第28話 淀君さんと縁結び⑦

 もと子がリュウの指さす先を辿って見てみると、見たことのある絵馬の絵がお社の中に見える。

もと子は慌てて石田からもらった写真の束を出した。一つずつ見ていくうちに手が止まった。

「ありました!ここ、パパとの縁結びをママがお願いに来た神社です!」

もと子の示した写真にはもと子の母の後ろに確かに錠前に赤い字で心と描いてあるのが見える。
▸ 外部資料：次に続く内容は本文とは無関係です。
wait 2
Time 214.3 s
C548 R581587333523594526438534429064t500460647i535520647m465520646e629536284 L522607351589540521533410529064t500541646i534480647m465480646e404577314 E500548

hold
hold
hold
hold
「もとちゃん、写真の神様が見つかって良かったな。それに見て、鴫野さんの神様に淀君さんがいてはるで。太融寺でお供えもせんのに釣り鐘まんじゅうのお礼を言ったことを淀君さんは怒ってなかったんや。こっちも良かったな。」


クスクス笑うリュウの目線の先、由緒を書いた板を見ると御祭神に淀君の名前がある。

「ホントだ。太融寺さんのこと、怒るどころか呼んで下さったんですね。」

しみじみともと子は独りごちた。


「神様、私のママとパパを結婚させて下さってありがとうございます。私もリュウさんと末長く幸せでいられますように。」

心を込めて手を合わせた後、もと子は授与所で鴫野神社の絵馬を買った。


 ここの絵馬は数え年、干支、性別のみを書くもの。しっかりと願いを心に描いてもと子は絵馬をお社の中に掛けた。


 列から離れたところでもう一度手を合わせ、お社の後ろの白蛇がいるといわれるご神木にもお参りした。

 その後、2人は茶店の方に歩き出した。